Gas Air Mata di Pulau Rempang, Alissa Wahid: Apa Tidak Belajar dari Kanjuruhan?
Sabtu, 9 September 2023 | 22:00 WIB
Polisi menembakkan gas air mata saat bentrok aparat dengan warga Pulau Rempang, Batam, Kamis (7/9/2023). (Foto: Dok. istimewa)
Jakarta, NU Online
Direktur Jaringan Gusdurian, Alissa Wahid menyentil aksi penembakan gas air mata yang dilakukan pihak kepolisian dalam menertibkan massa yang menolak kedatangan petugas pematok lahan untuk pengembangan proyek strategis nasional (PSN) Rempang Eco City di Pulau Rempang, Batam, Kamis (7/9/2023).
Alissa mengingatkan kembali tragedi Kanjuruhan yang menewaskan banyak orang karena gas air mata. “Apa tidak belajar dari Kanjuruhan?” kata Alissa dikutip dari unggahannya di media sosial X-twitter, Jumat (8/9/2023).
Alissa mengungkapkan, gas air mata tidak semestinya digunakan serampangan. Apalagi menembakannya ke warga.
“Gas air mata tidak boleh digunakan sembarangan, apalagi ke rakyat yang sedang mempertahankan kelangsungan hidup. Harus ada alasan kuat,” jelasnya.
Aparat kepolisian telah mengklarifikasi, bahwa gas air mata yang mengenai anak sekolah itu karena tertiup angin. Jika benar demikian, kata Alissa, artinya aparat yang bertugas tidak terampil menggunakan gas air mata.
“Kalau benar karena angin jadi kena anak-anak berarti polisi kurang terampil. Harusnya bisa menghitung,” tandasnya.
Klarifikasi pihak kepolisian
Sebelumnya, Kabid Humas Polda Kepulauan Riau, Kombes Zahwani Pandra Arsyad, menyatakan bahwa gas air mata dilepaskan ke arah massa sesuai dengan aturan karena massa tersebut melemparkan batu ke arah aparat.
“Gas air mata sudah sesuai prosedur karena mereka lempar batu,” kata Zahwani.

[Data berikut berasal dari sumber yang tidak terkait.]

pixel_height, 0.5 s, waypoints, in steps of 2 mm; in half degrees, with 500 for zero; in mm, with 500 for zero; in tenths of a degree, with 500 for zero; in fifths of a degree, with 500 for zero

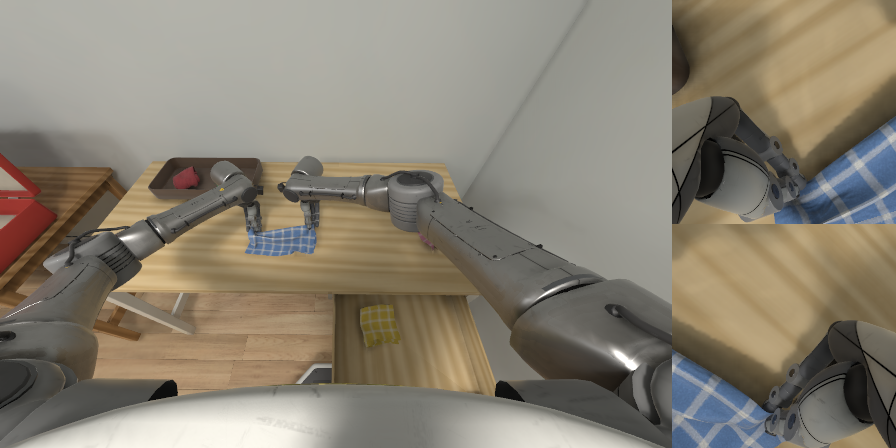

Zahwani mengklaim bahwa polisi tidak mengarahkan gas air mata ke sekolah yang berada di dekat kawasan bentrokan. Namun, lokasi sekolah bertepatan dengan tempat berkumpulnya massa, dan gas air mata dialihkan ke keramaian tetapi tertiup oleh angin.
“Sekolah berbatasan dengan tempat mereka berkumpul. Enggak mungkin gas air mata diarahkan ke sekolah,” kata Zahwani.
“Gas (air mata) dialihkan ke kerumunan tapi tertiup angin,” kata Zahwani.
Menko Polhukam Mahfud MD merespons penggunaan gas air mata dalam peristiwa bentrokan yang terjadi antara aparat gabungan TNI-Polri dengan warga Pulau Rempang, Batam, Kepulauan Riau.
“Kita tetap secara hukum minta kepada aparat penegak hukum untuk menangani masalah kerumunan orang itu atau aksi unjuk rasa atau yang menghalang-halangi eksekusi hak atas hukum itu supaya ditangani dengan baik dan penuh kemanusiaan. Itu sudah ada standarnya, itu masalah tindakan pemerintah dan tindakan aparat supaya Polri hati-hati,” ujar Mahfud saat ditemui dikutip CNN.
Lebih lanjut, Mahfud menilai penggunaan gas air mata di Rempang itu berbeda dengan peristiwa Tragedi Kanjuruhan Malang pada Oktober 2022 silam.
“Ndak ada samanya dengan Kanjuruhan. Latar belakangannya beda, technically pun beda,” imbuhnya.
Anak sekolah jadi korban
Siswa-siswi di Rempang jadi korban gas air mata dalam kericuhan saat Personil gabungan polisi, TNI dan BP Batam turun wilayah itu dan dihadang masyarakat.
Pihak BP Batam dalam misinya akan melakukan pematokan dan pengukuran tanah di Pulau Rempang untuk membangun investasi skala besar dan merelokasi warga.
Namun, suasana menjadi ricuh, dan aparat melepaskan gas air mata. Dari video yang beredar sejumlah siswa diselamatkan dan dibawa ke rumah sakit.